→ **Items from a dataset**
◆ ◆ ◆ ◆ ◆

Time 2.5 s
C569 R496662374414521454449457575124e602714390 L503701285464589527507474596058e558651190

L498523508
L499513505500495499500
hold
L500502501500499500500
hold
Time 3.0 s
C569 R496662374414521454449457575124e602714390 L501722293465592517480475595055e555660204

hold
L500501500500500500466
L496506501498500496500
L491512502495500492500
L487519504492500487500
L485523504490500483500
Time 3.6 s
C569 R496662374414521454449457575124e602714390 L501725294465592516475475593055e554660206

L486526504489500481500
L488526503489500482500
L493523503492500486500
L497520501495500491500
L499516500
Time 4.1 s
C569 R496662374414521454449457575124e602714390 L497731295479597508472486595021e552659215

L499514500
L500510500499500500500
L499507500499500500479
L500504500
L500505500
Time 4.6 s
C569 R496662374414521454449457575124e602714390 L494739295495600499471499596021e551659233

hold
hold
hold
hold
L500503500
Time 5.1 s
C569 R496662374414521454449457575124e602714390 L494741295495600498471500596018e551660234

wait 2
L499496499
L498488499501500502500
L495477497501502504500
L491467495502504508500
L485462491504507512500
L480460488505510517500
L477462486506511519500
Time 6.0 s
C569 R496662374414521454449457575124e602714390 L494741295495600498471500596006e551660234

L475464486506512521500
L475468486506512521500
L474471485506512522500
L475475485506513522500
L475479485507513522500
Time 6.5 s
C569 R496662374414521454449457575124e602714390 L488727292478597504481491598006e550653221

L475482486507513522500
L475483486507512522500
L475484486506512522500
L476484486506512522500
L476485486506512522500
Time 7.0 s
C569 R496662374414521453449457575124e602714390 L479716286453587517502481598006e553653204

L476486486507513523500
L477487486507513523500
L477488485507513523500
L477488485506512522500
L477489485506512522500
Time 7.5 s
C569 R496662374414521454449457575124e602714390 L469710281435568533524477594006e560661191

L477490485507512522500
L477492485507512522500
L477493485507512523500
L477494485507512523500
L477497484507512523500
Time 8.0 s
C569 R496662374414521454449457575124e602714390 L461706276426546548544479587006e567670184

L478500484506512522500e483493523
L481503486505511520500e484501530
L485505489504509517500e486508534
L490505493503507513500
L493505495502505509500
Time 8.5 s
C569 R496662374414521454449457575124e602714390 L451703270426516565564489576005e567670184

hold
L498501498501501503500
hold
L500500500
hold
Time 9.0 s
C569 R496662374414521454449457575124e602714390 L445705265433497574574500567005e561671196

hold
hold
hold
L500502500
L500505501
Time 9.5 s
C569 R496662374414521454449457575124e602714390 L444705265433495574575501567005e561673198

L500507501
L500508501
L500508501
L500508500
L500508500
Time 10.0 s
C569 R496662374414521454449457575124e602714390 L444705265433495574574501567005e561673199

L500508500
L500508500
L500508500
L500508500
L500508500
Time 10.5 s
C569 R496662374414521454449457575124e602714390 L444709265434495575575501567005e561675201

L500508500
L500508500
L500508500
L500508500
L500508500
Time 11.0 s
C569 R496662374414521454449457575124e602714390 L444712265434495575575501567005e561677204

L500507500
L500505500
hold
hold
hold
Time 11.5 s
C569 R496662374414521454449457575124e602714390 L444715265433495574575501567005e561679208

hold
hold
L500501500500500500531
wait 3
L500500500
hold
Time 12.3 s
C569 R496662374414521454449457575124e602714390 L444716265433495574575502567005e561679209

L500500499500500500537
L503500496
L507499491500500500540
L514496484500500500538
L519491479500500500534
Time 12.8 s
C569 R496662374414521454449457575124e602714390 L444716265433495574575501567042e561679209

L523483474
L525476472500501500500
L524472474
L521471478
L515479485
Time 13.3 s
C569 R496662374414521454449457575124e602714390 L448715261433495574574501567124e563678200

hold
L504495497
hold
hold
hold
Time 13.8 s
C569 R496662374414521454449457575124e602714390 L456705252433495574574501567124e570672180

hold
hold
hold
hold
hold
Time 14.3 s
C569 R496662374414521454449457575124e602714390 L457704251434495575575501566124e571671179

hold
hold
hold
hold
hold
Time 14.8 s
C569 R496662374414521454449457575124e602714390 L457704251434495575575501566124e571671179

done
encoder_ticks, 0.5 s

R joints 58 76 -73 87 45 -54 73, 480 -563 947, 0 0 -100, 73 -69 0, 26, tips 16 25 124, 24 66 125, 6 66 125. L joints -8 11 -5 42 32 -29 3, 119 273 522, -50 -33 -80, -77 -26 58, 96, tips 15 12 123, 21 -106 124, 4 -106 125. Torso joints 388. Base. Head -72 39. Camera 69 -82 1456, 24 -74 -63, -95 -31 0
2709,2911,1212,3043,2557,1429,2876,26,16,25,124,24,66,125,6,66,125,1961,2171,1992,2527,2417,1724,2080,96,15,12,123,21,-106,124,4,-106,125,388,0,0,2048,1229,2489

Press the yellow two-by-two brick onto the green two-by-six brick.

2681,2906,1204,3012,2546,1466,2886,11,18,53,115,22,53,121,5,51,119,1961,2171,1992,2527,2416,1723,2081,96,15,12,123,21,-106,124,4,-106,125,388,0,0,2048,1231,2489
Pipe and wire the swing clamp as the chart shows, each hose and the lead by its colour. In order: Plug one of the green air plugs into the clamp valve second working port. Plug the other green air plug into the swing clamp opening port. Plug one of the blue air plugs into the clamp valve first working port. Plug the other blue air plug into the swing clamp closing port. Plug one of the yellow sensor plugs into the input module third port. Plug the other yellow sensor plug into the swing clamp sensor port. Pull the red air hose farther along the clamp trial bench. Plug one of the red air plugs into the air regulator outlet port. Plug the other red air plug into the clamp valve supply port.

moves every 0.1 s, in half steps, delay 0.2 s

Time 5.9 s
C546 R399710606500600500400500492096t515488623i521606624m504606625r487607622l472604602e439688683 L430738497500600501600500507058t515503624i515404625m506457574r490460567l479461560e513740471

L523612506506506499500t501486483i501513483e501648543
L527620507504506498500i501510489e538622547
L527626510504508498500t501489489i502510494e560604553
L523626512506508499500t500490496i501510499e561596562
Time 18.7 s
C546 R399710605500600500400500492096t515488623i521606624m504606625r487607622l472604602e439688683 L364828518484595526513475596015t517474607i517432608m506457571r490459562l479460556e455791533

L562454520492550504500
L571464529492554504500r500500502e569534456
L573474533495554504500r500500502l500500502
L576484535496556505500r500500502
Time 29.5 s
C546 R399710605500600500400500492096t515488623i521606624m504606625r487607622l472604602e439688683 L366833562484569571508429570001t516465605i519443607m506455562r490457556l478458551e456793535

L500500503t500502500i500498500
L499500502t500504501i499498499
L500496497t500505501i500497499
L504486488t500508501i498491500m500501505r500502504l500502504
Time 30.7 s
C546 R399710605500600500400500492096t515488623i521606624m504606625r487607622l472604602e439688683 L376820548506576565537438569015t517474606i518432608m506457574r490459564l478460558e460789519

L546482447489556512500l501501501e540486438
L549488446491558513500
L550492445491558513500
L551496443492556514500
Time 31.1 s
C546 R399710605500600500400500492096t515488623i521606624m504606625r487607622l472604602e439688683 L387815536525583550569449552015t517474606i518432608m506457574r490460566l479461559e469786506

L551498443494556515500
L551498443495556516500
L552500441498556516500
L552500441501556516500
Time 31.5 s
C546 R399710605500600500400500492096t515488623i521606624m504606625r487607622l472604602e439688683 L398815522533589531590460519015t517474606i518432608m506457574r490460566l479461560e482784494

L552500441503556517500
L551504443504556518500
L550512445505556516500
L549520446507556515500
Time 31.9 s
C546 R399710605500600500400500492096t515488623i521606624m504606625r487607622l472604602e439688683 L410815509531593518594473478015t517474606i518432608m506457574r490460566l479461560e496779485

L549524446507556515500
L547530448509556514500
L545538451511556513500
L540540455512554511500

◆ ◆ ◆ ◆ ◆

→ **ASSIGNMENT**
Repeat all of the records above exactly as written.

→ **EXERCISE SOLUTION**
Time 2.5 s
C569 R496662374414521454449457575124e602714390 L503701285464589527507474596058e558651190

L498523508
L499513505500495499500
hold
L500502501500499500500
hold
Time 3.0 s
C569 R496662374414521454449457575124e602714390 L501722293465592517480475595055e555660204

hold
L500501500500500500466
L496506501498500496500
L491512502495500492500
L487519504492500487500
L485523504490500483500
Time 3.6 s
C569 R496662374414521454449457575124e602714390 L501725294465592516475475593055e554660206

L486526504489500481500
L488526503489500482500
L493523503492500486500
L497520501495500491500
L499516500
Time 4.1 s
C569 R496662374414521454449457575124e602714390 L497731295479597508472486595021e552659215

L499514500
L500510500499500500500
L499507500499500500479
L500504500
L500505500
Time 4.6 s
C569 R496662374414521454449457575124e602714390 L494739295495600499471499596021e551659233

hold
hold
hold
hold
L500503500
Time 5.1 s
C569 R496662374414521454449457575124e602714390 L494741295495600498471500596018e551660234

wait 2
L499496499
L498488499501500502500
L495477497501502504500
L491467495502504508500
L485462491504507512500
L480460488505510517500
L477462486506511519500
Time 6.0 s
C569 R496662374414521454449457575124e602714390 L494741295495600498471500596006e551660234

L475464486506512521500
L475468486506512521500
L474471485506512522500
L475475485506513522500
L475479485507513522500
Time 6.5 s
C569 R496662374414521454449457575124e602714390 L488727292478597504481491598006e550653221

L475482486507513522500
L475483486507512522500
L475484486506512522500
L476484486506512522500
L476485486506512522500
Time 7.0 s
C569 R496662374414521453449457575124e602714390 L479716286453587517502481598006e553653204

L476486486507513523500
L477487486507513523500
L477488485507513523500
L477488485506512522500
L477489485506512522500
Time 7.5 s
C569 R496662374414521454449457575124e602714390 L469710281435568533524477594006e560661191

L477490485507512522500
L477492485507512522500
L477493485507512523500
L477494485507512523500
L477497484507512523500
Time 8.0 s
C569 R496662374414521454449457575124e602714390 L461706276426546548544479587006e567670184

L478500484506512522500e483493523
L481503486505511520500e484501530
L485505489504509517500e486508534
L490505493503507513500
L493505495502505509500
Time 8.5 s
C569 R496662374414521454449457575124e602714390 L451703270426516565564489576005e567670184

hold
L498501498501501503500
hold
L500500500
hold
Time 9.0 s
C569 R496662374414521454449457575124e602714390 L445705265433497574574500567005e561671196

hold
hold
hold
L500502500
L500505501
Time 9.5 s
C569 R496662374414521454449457575124e602714390 L444705265433495574575501567005e561673198

L500507501
L500508501
L500508501
L500508500
L500508500
Time 10.0 s
C569 R496662374414521454449457575124e602714390 L444705265433495574574501567005e561673199

L500508500
L500508500
L500508500
L500508500
L500508500
Time 10.5 s
C569 R496662374414521454449457575124e602714390 L444709265434495575575501567005e561675201

L500508500
L500508500
L500508500
L500508500
L500508500
Time 11.0 s
C569 R496662374414521454449457575124e602714390 L444712265434495575575501567005e561677204

L500507500
L500505500
hold
hold
hold
Time 11.5 s
C569 R496662374414521454449457575124e602714390 L444715265433495574575501567005e561679208

hold
hold
L500501500500500500531
wait 3
L500500500
hold
Time 12.3 s
C569 R496662374414521454449457575124e602714390 L444716265433495574575502567005e561679209

L500500499500500500537
L503500496
L507499491500500500540
L514496484500500500538
L519491479500500500534
Time 12.8 s
C569 R496662374414521454449457575124e602714390 L444716265433495574575501567042e561679209

L523483474
L525476472500501500500
L524472474
L521471478
L515479485
Time 13.3 s
C569 R496662374414521454449457575124e602714390 L448715261433495574574501567124e563678200

hold
L504495497
hold
hold
hold
Time 13.8 s
C569 R496662374414521454449457575124e602714390 L456705252433495574574501567124e570672180

hold
hold
hold
hold
hold
Time 14.3 s
C569 R496662374414521454449457575124e602714390 L457704251434495575575501566124e571671179

hold
hold
hold
hold
hold
Time 14.8 s
C569 R496662374414521454449457575124e602714390 L457704251434495575575501566124e571671179

done
encoder_ticks, 0.5 s

R joints 58 76 -73 87 45 -54 73, 480 -563 947, 0 0 -100, 73 -69 0, 26, tips 16 25 124, 24 66 125, 6 66 125. L joints -8 11 -5 42 32 -29 3, 119 273 522, -50 -33 -80, -77 -26 58, 96, tips 15 12 123, 21 -106 124, 4 -106 125. Torso joints 388. Base. Head -72 39. Camera 69 -82 1456, 24 -74 -63, -95 -31 0
2709,2911,1212,3043,2557,1429,2876,26,16,25,124,24,66,125,6,66,125,1961,2171,1992,2527,2417,1724,2080,96,15,12,123,21,-106,124,4,-106,125,388,0,0,2048,1229,2489

Press the yellow two-by-two brick onto the green two-by-six brick.

2681,2906,1204,3012,2546,1466,2886,11,18,53,115,22,53,121,5,51,119,1961,2171,1992,2527,2416,1723,2081,96,15,12,123,21,-106,124,4,-106,125,388,0,0,2048,1231,2489
Pipe and wire the swing clamp as the chart shows, each hose and the lead by its colour. In order: Plug one of the green air plugs into the clamp valve second working port. Plug the other green air plug into the swing clamp opening port. Plug one of the blue air plugs into the clamp valve first working port. Plug the other blue air plug into the swing clamp closing port. Plug one of the yellow sensor plugs into the input module third port. Plug the other yellow sensor plug into the swing clamp sensor port. Pull the red air hose farther along the clamp trial bench. Plug one of the red air plugs into the air regulator outlet port. Plug the other red air plug into the clamp valve supply port.

moves every 0.1 s, in half steps, delay 0.2 s

Time 5.9 s
C546 R399710606500600500400500492096t515488623i521606624m504606625r487607622l472604602e439688683 L430738497500600501600500507058t515503624i515404625m506457574r490460567l479461560e513740471

L523612506506506499500t501486483i501513483e501648543
L527620507504506498500i501510489e538622547
L527626510504508498500t501489489i502510494e560604553
L523626512506508499500t500490496i501510499e561596562
Time 18.7 s
C546 R399710605500600500400500492096t515488623i521606624m504606625r487607622l472604602e439688683 L364828518484595526513475596015t517474607i517432608m506457571r490459562l479460556e455791533

L562454520492550504500
L571464529492554504500r500500502e569534456
L573474533495554504500r500500502l500500502
L576484535496556505500r500500502
Time 29.5 s
C546 R399710605500600500400500492096t515488623i521606624m504606625r487607622l472604602e439688683 L366833562484569571508429570001t516465605i519443607m506455562r490457556l478458551e456793535

L500500503t500502500i500498500
L499500502t500504501i499498499
L500496497t500505501i500497499
L504486488t500508501i498491500m500501505r500502504l500502504
Time 30.7 s
C546 R399710605500600500400500492096t515488623i521606624m504606625r487607622l472604602e439688683 L376820548506576565537438569015t517474606i518432608m506457574r490459564l478460558e460789519

L546482447489556512500l501501501e540486438
L549488446491558513500
L550492445491558513500
L551496443492556514500
Time 31.1 s
C546 R399710605500600500400500492096t515488623i521606624m504606625r487607622l472604602e439688683 L387815536525583550569449552015t517474606i518432608m506457574r490460566l479461559e469786506

L551498443494556515500
L551498443495556516500
L552500441498556516500
L552500441501556516500
Time 31.5 s
C546 R399710605500600500400500492096t515488623i521606624m504606625r487607622l472604602e439688683 L398815522533589531590460519015t517474606i518432608m506457574r490460566l479461560e482784494

L552500441503556517500
L551504443504556518500
L550512445505556516500
L549520446507556515500
Time 31.9 s
C546 R399710605500600500400500492096t515488623i521606624m504606625r487607622l472604602e439688683 L410815509531593518594473478015t517474606i518432608m506457574r490460566l479461560e496779485

L549524446507556515500
L547530448509556514500
L545538451511556513500
L540540455512554511500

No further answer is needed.